Her silence was forbidding. “I suppose there are some things that we never forget,” I said.
“Nor should.”
“I have never forgotten Stukeley, though I was hardly there six weeks. Everything about it remains powerfully in my mind. Perhaps because we left so suddenly. Sir Matthew took against us, you see.”
“Well, that would be like him, he was often a harsh, unpredictable man.”
“I always felt for Rosa, that she had to nurse him at the end, when they disliked each other so much.”

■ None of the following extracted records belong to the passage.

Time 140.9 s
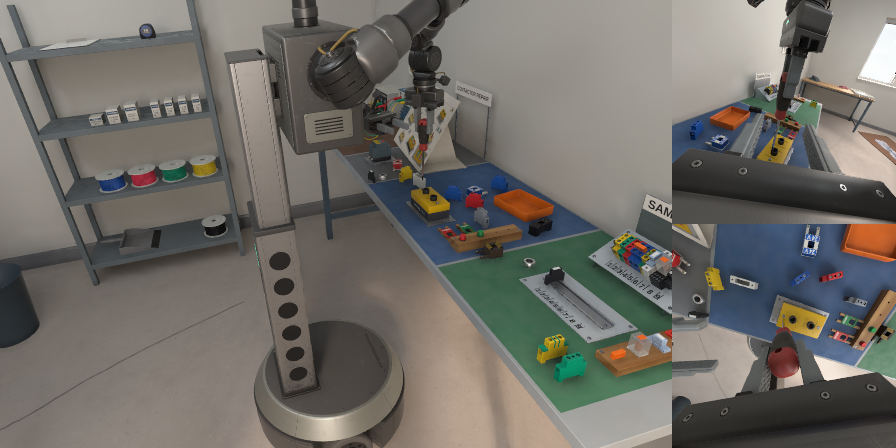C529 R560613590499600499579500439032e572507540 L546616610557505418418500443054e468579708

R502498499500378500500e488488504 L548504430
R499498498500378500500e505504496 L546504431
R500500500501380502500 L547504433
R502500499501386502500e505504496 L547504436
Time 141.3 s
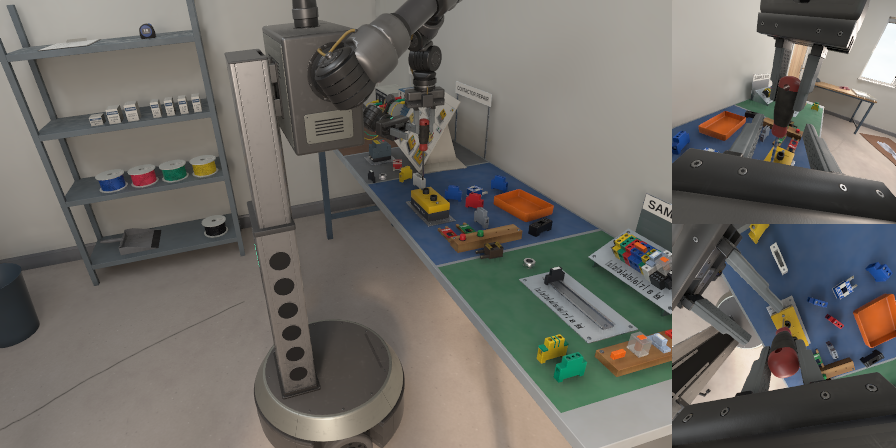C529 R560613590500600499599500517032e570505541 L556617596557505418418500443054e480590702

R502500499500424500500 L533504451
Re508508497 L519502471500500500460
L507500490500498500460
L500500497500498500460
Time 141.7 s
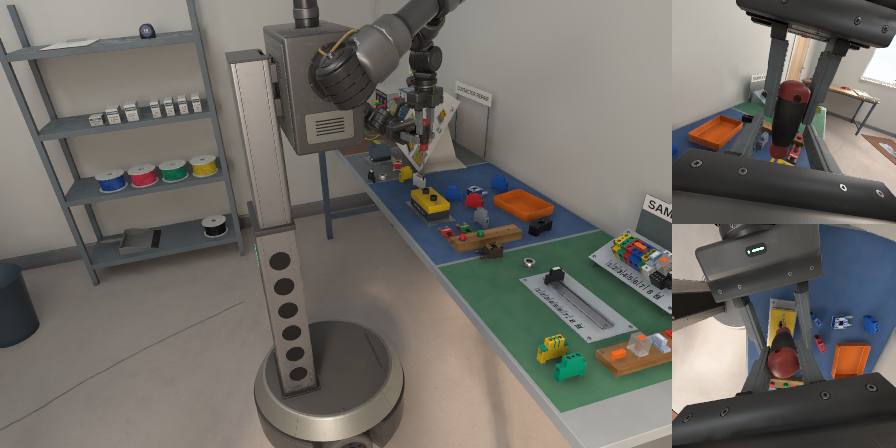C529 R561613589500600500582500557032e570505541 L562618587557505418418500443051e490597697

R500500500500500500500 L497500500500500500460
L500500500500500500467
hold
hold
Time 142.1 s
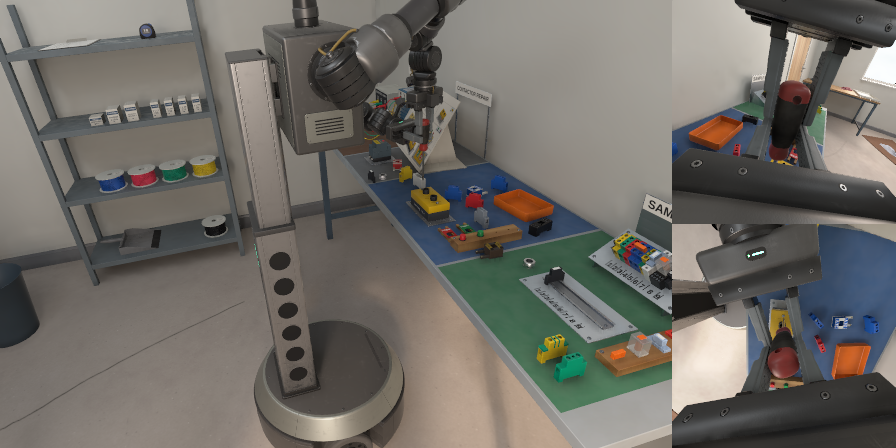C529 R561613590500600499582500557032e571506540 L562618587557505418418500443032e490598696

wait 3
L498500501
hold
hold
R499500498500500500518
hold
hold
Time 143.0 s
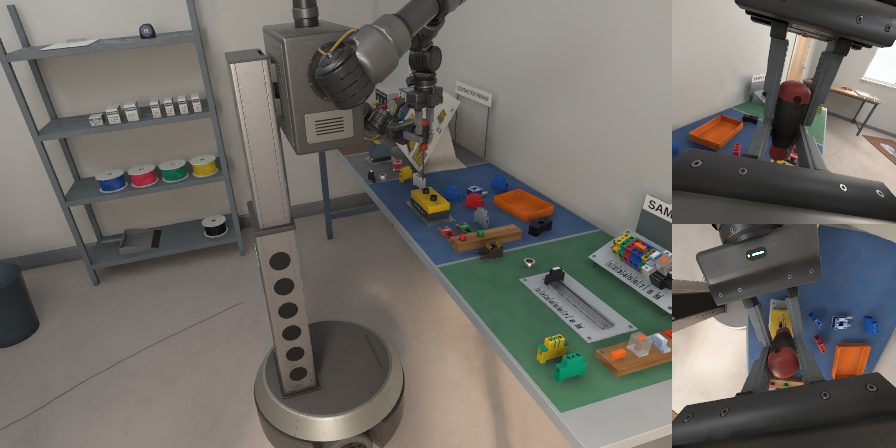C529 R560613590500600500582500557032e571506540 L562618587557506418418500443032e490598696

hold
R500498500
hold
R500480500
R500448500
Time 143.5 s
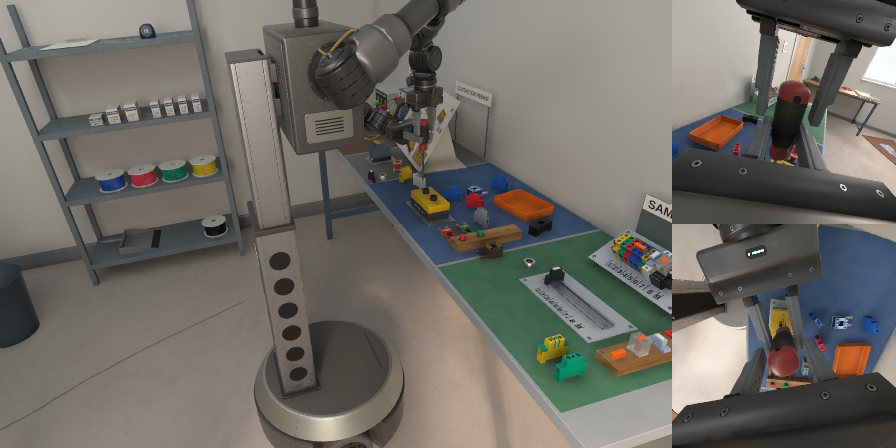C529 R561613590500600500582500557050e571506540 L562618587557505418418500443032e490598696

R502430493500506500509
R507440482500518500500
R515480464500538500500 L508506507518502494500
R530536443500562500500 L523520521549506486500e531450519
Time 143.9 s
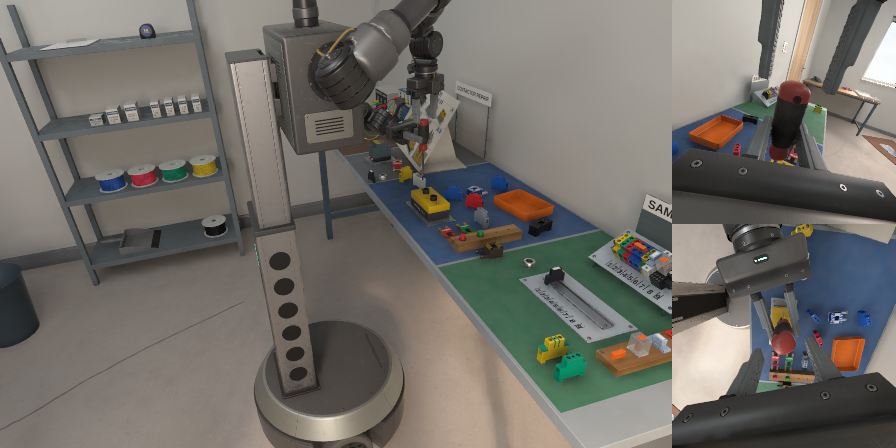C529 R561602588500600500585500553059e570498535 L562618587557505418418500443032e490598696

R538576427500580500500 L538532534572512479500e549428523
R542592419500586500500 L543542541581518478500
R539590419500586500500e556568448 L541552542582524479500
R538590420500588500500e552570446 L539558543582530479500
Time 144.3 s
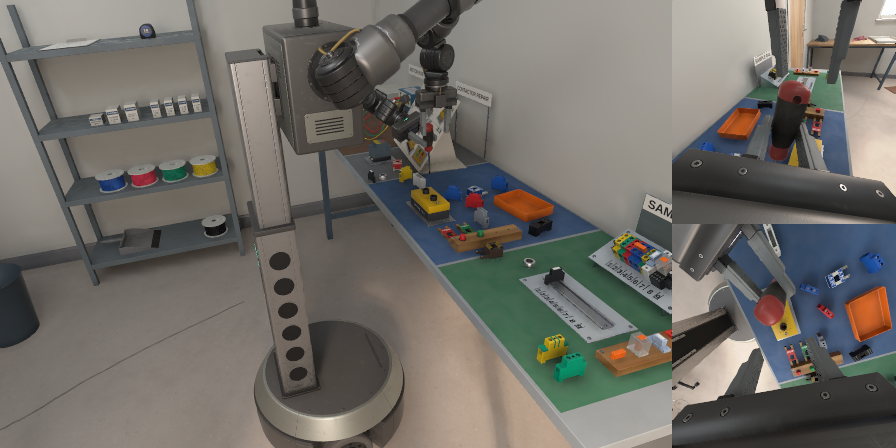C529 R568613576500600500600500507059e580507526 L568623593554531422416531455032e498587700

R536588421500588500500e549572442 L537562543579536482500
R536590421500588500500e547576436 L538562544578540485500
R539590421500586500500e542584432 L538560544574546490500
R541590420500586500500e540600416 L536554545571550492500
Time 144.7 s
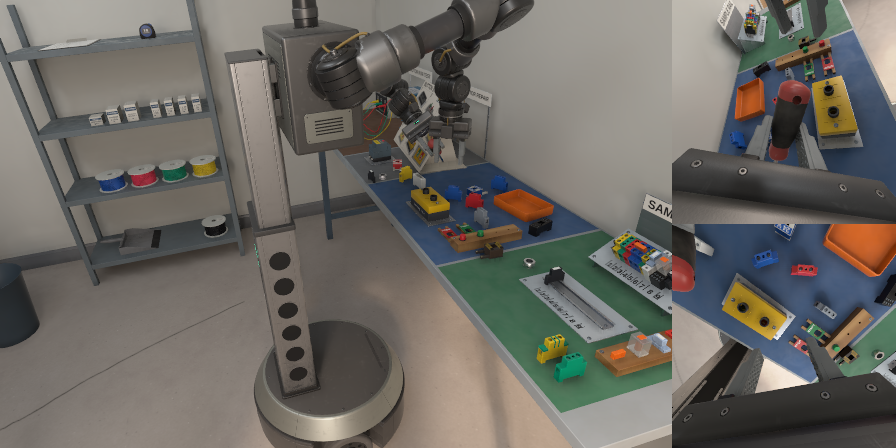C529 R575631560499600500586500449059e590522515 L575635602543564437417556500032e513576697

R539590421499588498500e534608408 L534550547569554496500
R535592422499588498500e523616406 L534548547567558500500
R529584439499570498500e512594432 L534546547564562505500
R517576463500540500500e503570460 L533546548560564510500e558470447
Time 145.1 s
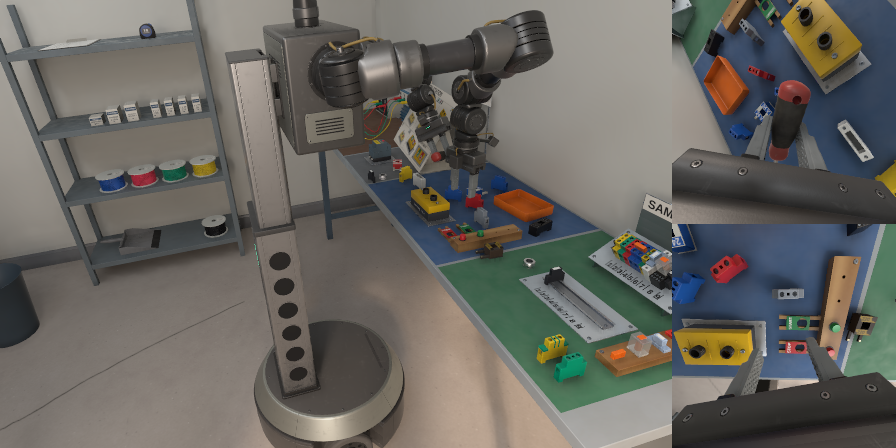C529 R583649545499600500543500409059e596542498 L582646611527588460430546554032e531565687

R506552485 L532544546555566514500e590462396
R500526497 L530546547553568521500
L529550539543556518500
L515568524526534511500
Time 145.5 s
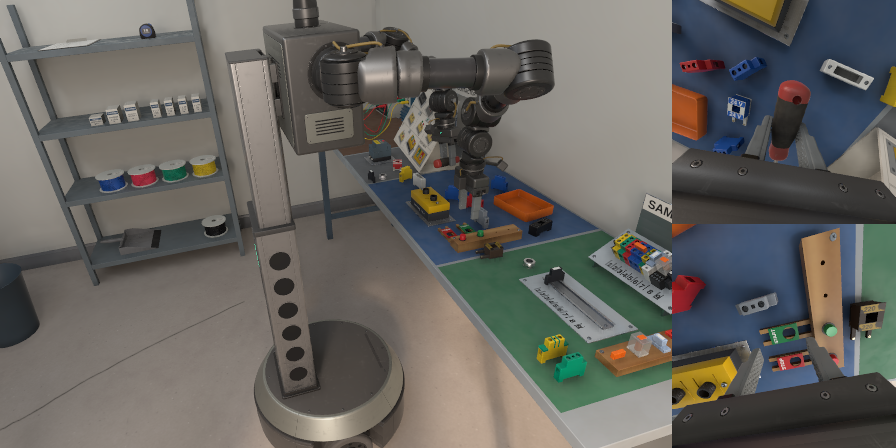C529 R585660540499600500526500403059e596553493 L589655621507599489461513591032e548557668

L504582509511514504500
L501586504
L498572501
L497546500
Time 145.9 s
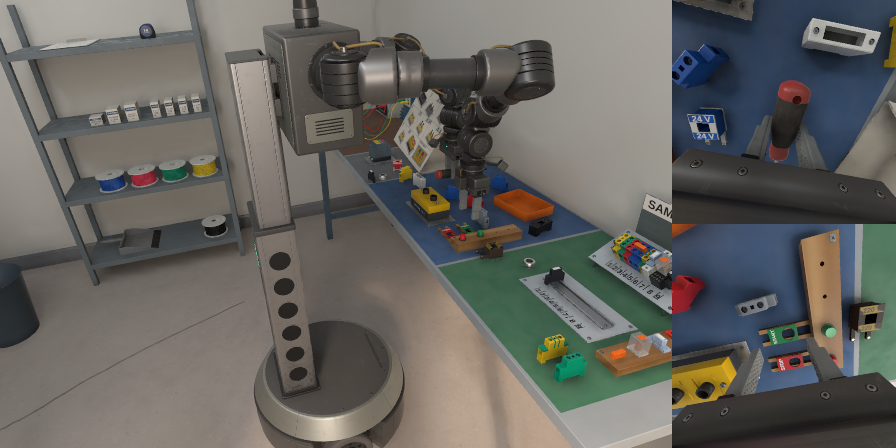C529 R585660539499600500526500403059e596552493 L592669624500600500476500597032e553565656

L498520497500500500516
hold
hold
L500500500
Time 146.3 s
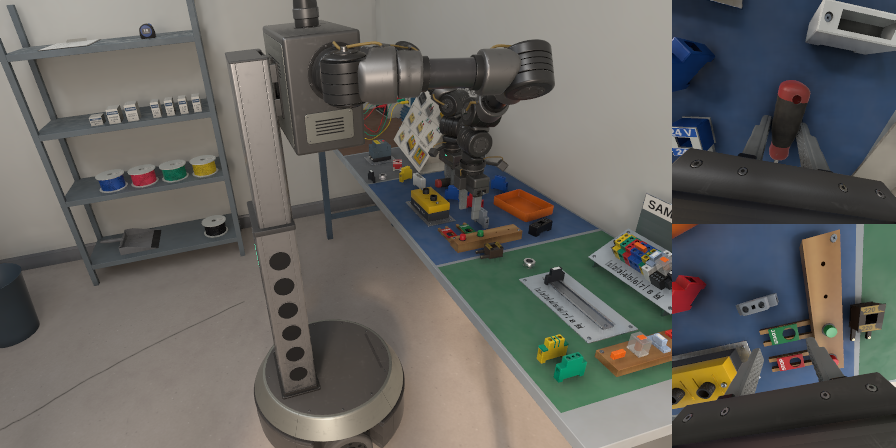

“Do you know, Mariella, I sometimes think it was a deliberate choice on his part, to make her suffer by choosing her to be the only one he would tolerate in the sick room.”
“How terrible. Why would he do that?”
“He was forever trying to punish her for refusing to be the type of stepdaughter I presume he would have wanted. She was a fool to herself for agreeing to nurse him but then you know Rosa. If someone was needy she never could resist them, no matter who they were or how they’d treated her in the past. And he had few other friends at the end. Indeed, I could put it even more strongly than that. There are some who are convinced that his fall from the horse, in a crowded lane, was by no means an accident.”
“You don’t mean that he was pushed.”
“Oh, nothing so obvious. Perhaps he fell and wasn’t helped up in time to avoid those trampling hooves. Perhaps there was a little jostling round his horse. Either way, none of the witnesses could give a clear account of what had happened.”
The cannon fire was so close that the ground juddered and set little stones rolling on the track and the sky ahead was dark with smoke. “And your relation, Mrs. Fairbrother, what did she think of Sir Matthew?”